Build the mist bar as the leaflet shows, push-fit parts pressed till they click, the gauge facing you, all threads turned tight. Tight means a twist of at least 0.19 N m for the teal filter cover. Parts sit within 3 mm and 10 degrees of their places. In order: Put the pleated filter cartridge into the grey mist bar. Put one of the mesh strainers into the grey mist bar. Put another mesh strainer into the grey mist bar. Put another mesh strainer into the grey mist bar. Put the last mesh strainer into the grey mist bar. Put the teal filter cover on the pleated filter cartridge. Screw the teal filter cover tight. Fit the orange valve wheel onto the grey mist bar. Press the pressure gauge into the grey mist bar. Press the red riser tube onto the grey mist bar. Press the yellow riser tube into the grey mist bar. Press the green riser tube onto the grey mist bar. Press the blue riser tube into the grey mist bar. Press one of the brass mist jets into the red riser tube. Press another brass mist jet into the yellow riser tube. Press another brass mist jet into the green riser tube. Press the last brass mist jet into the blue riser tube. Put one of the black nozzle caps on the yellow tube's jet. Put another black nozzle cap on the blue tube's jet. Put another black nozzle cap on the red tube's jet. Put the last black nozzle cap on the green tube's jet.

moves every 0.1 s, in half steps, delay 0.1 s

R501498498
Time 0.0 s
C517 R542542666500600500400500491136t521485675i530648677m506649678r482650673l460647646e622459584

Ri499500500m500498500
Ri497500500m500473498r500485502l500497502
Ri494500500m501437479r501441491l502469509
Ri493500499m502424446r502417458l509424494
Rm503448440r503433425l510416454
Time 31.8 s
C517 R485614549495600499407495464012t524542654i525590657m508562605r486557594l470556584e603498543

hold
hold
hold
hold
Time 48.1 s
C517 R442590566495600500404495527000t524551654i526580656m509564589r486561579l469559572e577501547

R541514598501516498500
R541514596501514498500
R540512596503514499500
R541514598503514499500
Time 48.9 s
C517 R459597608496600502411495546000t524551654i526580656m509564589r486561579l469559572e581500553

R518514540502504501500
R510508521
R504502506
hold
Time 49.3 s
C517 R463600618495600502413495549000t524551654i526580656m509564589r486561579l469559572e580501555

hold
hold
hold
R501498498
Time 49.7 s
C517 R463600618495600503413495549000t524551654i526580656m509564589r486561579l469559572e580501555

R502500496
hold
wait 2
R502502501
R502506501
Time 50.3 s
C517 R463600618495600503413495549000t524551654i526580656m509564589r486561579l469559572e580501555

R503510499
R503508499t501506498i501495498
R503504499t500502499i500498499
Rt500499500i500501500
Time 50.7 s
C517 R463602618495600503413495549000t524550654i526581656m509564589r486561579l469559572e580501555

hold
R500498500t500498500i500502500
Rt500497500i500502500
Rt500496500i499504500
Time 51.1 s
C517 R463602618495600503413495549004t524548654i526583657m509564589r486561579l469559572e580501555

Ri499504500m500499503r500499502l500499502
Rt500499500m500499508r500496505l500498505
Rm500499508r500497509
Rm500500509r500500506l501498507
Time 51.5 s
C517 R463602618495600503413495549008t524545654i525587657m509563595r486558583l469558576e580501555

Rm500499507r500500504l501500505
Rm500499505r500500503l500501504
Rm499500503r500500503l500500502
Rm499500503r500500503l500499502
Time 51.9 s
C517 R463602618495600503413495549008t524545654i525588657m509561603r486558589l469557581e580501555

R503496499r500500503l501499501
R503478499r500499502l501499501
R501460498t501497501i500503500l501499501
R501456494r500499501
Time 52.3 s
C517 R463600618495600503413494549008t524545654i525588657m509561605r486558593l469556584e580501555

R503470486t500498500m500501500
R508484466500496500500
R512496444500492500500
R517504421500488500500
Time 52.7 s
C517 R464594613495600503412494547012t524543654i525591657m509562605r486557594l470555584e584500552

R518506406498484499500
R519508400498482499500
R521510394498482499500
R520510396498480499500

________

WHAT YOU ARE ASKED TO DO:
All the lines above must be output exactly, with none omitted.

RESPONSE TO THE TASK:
Build the mist bar as the leaflet shows, push-fit parts pressed till they click, the gauge facing you, all threads turned tight. Tight means a twist of at least 0.19 N m for the teal filter cover. Parts sit within 3 mm and 10 degrees of their places. In order: Put the pleated filter cartridge into the grey mist bar. Put one of the mesh strainers into the grey mist bar. Put another mesh strainer into the grey mist bar. Put another mesh strainer into the grey mist bar. Put the last mesh strainer into the grey mist bar. Put the teal filter cover on the pleated filter cartridge. Screw the teal filter cover tight. Fit the orange valve wheel onto the grey mist bar. Press the pressure gauge into the grey mist bar. Press the red riser tube onto the grey mist bar. Press the yellow riser tube into the grey mist bar. Press the green riser tube onto the grey mist bar. Press the blue riser tube into the grey mist bar. Press one of the brass mist jets into the red riser tube. Press another brass mist jet into the yellow riser tube. Press another brass mist jet into the green riser tube. Press the last brass mist jet into the blue riser tube. Put one of the black nozzle caps on the yellow tube's jet. Put another black nozzle cap on the blue tube's jet. Put another black nozzle cap on the red tube's jet. Put the last black nozzle cap on the green tube's jet.

moves every 0.1 s, in half steps, delay 0.1 s

R501498498
Time 0.0 s
C517 R542542666500600500400500491136t521485675i530648677m506649678r482650673l460647646e622459584

Ri499500500m500498500
Ri497500500m500473498r500485502l500497502
Ri494500500m501437479r501441491l502469509
Ri493500499m502424446r502417458l509424494
Rm503448440r503433425l510416454
Time 31.8 s
C517 R485614549495600499407495464012t524542654i525590657m508562605r486557594l470556584e603498543

hold
hold
hold
hold
Time 48.1 s
C517 R442590566495600500404495527000t524551654i526580656m509564589r486561579l469559572e577501547

R541514598501516498500
R541514596501514498500
R540512596503514499500
R541514598503514499500
Time 48.9 s
C517 R459597608496600502411495546000t524551654i526580656m509564589r486561579l469559572e581500553

R518514540502504501500
R510508521
R504502506
hold
Time 49.3 s
C517 R463600618495600502413495549000t524551654i526580656m509564589r486561579l469559572e580501555

hold
hold
hold
R501498498
Time 49.7 s
C517 R463600618495600503413495549000t524551654i526580656m509564589r486561579l469559572e580501555

R502500496
hold
wait 2
R502502501
R502506501
Time 50.3 s
C517 R463600618495600503413495549000t524551654i526580656m509564589r486561579l469559572e580501555

R503510499
R503508499t501506498i501495498
R503504499t500502499i500498499
Rt500499500i500501500
Time 50.7 s
C517 R463602618495600503413495549000t524550654i526581656m509564589r486561579l469559572e580501555

hold
R500498500t500498500i500502500
Rt500497500i500502500
Rt500496500i499504500
Time 51.1 s
C517 R463602618495600503413495549004t524548654i526583657m509564589r486561579l469559572e580501555

Ri499504500m500499503r500499502l500499502
Rt500499500m500499508r500496505l500498505
Rm500499508r500497509
Rm500500509r500500506l501498507
Time 51.5 s
C517 R463602618495600503413495549008t524545654i525587657m509563595r486558583l469558576e580501555

Rm500499507r500500504l501500505
Rm500499505r500500503l500501504
Rm499500503r500500503l500500502
Rm499500503r500500503l500499502
Time 51.9 s
C517 R463602618495600503413495549008t524545654i525588657m509561603r486558589l469557581e580501555

R503496499r500500503l501499501
R503478499r500499502l501499501
R501460498t501497501i500503500l501499501
R501456494r500499501
Time 52.3 s
C517 R463600618495600503413494549008t524545654i525588657m509561605r486558593l469556584e580501555

R503470486t500498500m500501500
R508484466500496500500
R512496444500492500500
R517504421500488500500
Time 52.7 s
C517 R464594613495600503412494547012t524543654i525591657m509562605r486557594l470555584e584500552

R518506406498484499500
R519508400498482499500
R521510394498482499500
R520510396498480499500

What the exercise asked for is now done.